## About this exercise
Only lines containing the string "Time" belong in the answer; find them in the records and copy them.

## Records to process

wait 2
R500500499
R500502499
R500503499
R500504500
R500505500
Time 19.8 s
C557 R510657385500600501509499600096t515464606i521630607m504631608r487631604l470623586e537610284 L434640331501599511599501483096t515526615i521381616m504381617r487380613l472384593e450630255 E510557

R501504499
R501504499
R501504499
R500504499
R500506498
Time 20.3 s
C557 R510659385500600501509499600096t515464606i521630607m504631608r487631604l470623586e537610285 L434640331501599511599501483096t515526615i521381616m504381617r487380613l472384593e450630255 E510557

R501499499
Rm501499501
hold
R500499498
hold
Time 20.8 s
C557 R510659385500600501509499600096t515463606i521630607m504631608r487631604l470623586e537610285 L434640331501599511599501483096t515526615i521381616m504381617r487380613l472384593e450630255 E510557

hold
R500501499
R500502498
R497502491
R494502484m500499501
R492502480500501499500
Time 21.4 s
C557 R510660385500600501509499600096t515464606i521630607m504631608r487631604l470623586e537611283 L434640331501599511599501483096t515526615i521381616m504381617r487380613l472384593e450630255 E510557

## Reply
Time 19.8 s
Time 20.3 s
Time 20.8 s
Time 21.4 s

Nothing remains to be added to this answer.